Reliance Industries gets nod to raise KG-D6 production

Oil Ministry says CAG can’t do performance audit of the company

October 25, 2012 12:20 am | Updated November 16, 2021 09:49 pm IST - NEW DELHI:

Reliance Industries' KG-D6's control and raiser platform.

Reliance Industries' KG-D6's control and raiser platform.

After months of intense stand-off, the Oil Ministry has given nod to Reliance Industries’ plans to raise natural gas output from the flagging KG-D6, and agreed that CAG cannot do a performance audit of the company.

The Ministry, on Tuesday, sent a letter to RIL stating that “all the government nominees” on the KG-D6 block oversight committee have “already approved” to all the development proposals made by RIL, sources said.

Also, it relented and agreed to RIL stand that an audit by the Comptroller and Auditor General of India (CAG) of its spending on KG-D6 block has to be a financial audit and not a performance audit.

“...the proposed audit would be under Section 1.9 of the Accounting Procedure of the Production Sharing Contract, and not a performance audit of the operator (RIL),” the ministry wrote.

On the same day, the ministry also wrote to Principal Director of Audit (Economic & Service Ministries), CAG, stating that “subject to certain conditions, RIL has agreed for an audit under Section 1.9 of Accounting Procedure to the PSC by CAG and to co-operate with such audit without prejudice to any of their rights and contentions.”

Oil Ministry had been withholding approvals to RIL’s investment plans saying the company must first agree to CAG doing a second round of audit of KG-D6 field for the 2008-09 to 2011-12 period.

RIL had stated that it was ready for a CAG audit if done under the PSC which provides for checking of the contractor’s accounts in order to verify the charges and credits but not questioning efficacies of processes or technology used in the complex deep-sea operations.

The Ministry finally agreed to RIL position.

Sources said the ministry wrote to RIL “to take necessary actions” on the items approved by the Management Committee (MC).

While the Management Committee (MC) of KG-D6 block in August approved annual capex plans pending for past three years, the resolution had not been signed. These capex included those on well interventions to reverse the trend of falling gas output.

Also, at least three discoveries RIL has made in the block had not been declared commercial, a step necessary to begin production from them.
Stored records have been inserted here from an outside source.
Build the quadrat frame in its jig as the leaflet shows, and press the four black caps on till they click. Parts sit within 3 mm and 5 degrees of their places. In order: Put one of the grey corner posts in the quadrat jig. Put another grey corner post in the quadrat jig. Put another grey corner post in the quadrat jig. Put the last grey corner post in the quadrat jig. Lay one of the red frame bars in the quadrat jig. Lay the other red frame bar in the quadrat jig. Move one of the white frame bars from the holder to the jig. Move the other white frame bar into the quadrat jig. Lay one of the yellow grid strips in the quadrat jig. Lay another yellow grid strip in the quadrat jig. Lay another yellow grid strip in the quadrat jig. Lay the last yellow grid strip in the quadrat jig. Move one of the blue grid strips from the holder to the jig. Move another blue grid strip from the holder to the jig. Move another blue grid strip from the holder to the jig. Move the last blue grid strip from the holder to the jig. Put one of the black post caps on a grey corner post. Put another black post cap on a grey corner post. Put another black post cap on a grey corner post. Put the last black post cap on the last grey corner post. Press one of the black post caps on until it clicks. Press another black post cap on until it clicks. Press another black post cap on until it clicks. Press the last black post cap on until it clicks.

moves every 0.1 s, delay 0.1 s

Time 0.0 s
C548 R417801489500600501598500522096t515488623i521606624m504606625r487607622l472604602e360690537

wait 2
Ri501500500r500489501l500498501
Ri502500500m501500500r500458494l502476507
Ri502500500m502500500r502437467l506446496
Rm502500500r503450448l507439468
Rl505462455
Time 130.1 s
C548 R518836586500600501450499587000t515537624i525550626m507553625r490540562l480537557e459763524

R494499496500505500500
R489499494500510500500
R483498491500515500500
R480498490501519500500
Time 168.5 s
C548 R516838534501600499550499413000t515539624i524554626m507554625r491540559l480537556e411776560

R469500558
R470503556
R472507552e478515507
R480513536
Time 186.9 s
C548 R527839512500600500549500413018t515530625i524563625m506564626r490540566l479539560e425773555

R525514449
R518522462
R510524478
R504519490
Besides, the MC had approved the revised field development plan for MA oil and gas field in the same block in August but formal orders had not been issued. All these investments, RIL says, are necessary to reverse drop in output at the fields.

After the ministry action, RIL can now implement urgent remedial measures at KG-D6 where output has dipped by more than 55 per cent in past two years to about 26 million metric standard cubic meters per day.

The CAG has called a kick-off meeting, called the Entry Conference, with RIL on October 31 to begin the second round of audit, sources said.

RIL had, last month, stated that CAG’s 2009 audit, which it had agreed to as a one-time exception, turned out to be a ‘performance’ audit which was contrary to the provisions of the PSC.

The CAG had, in its first round of audit, questioned the ‘reasonableness’ of costs incurred in the gas field development and said the government should revisit the profit-sharing mechanism.